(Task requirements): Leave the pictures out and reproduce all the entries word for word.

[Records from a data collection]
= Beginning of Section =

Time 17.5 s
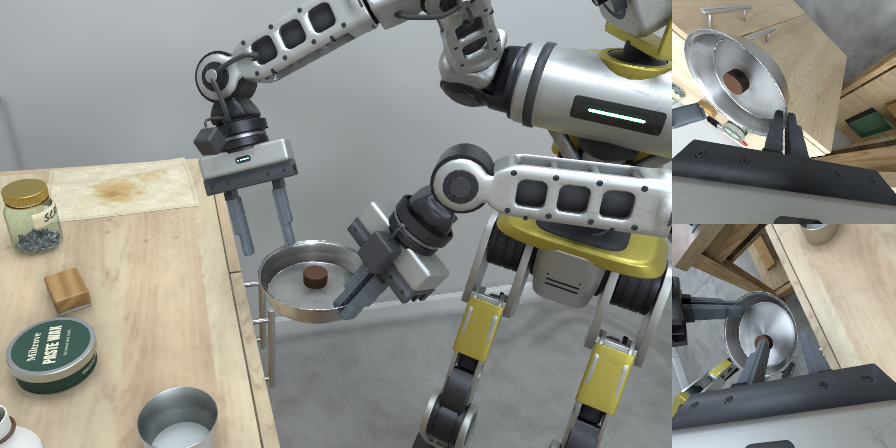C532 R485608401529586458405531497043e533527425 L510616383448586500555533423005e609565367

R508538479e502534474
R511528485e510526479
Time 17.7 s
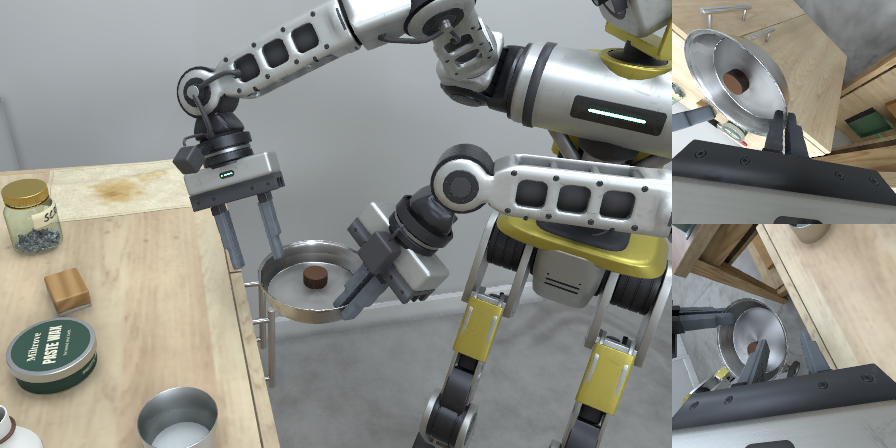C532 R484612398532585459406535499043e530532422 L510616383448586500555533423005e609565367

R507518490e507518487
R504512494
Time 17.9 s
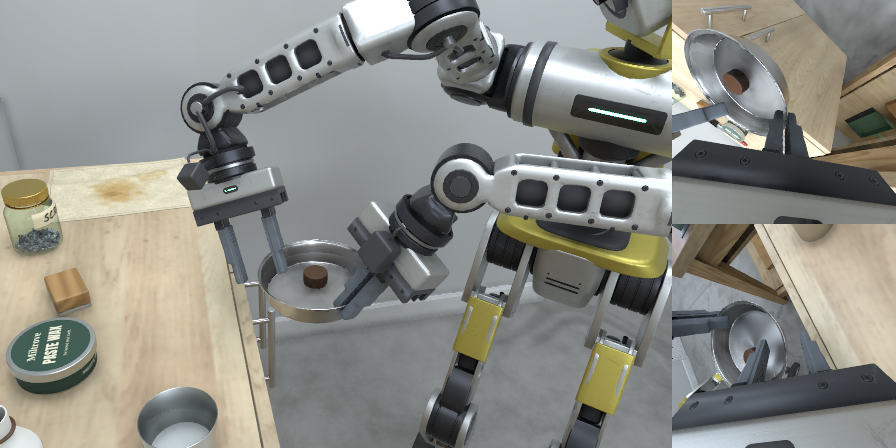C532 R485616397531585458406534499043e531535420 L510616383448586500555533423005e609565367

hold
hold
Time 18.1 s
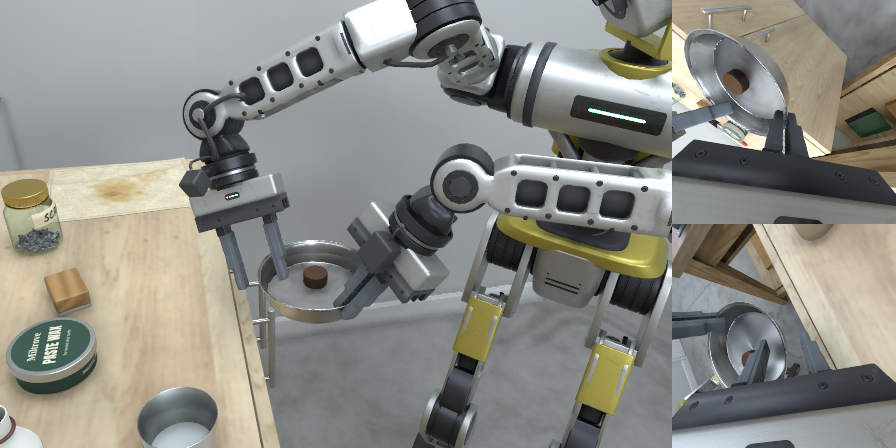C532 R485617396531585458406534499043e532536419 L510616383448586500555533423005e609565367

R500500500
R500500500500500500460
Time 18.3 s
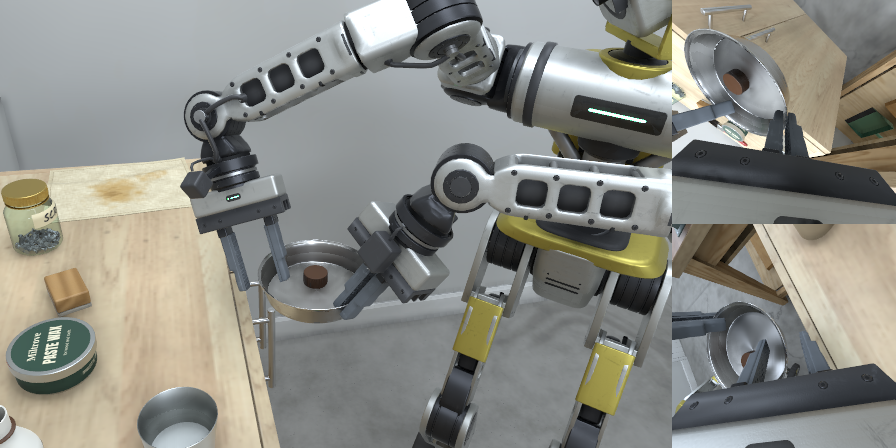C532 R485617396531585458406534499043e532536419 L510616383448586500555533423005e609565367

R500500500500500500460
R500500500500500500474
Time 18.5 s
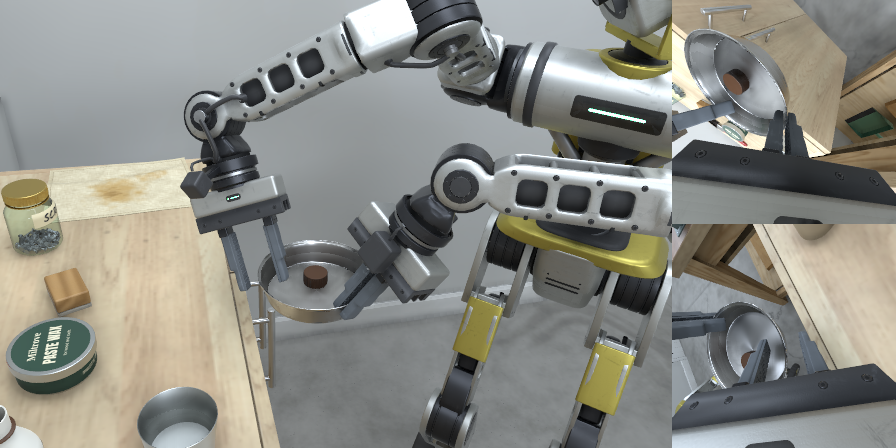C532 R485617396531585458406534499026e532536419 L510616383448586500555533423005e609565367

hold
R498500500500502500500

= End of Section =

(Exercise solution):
Time 17.5 s
C532 R485608401529586458405531497043e533527425 L510616383448586500555533423005e609565367

R508538479e502534474
R511528485e510526479
Time 17.7 s
C532 R484612398532585459406535499043e530532422 L510616383448586500555533423005e609565367

R507518490e507518487
R504512494
Time 17.9 s
C532 R485616397531585458406534499043e531535420 L510616383448586500555533423005e609565367

hold
hold
Time 18.1 s
C532 R485617396531585458406534499043e532536419 L510616383448586500555533423005e609565367

R500500500
R500500500500500500460
Time 18.3 s
C532 R485617396531585458406534499043e532536419 L510616383448586500555533423005e609565367

R500500500500500500460
R500500500500500500474
Time 18.5 s
C532 R485617396531585458406534499026e532536419 L510616383448586500555533423005e609565367

hold
R498500500500502500500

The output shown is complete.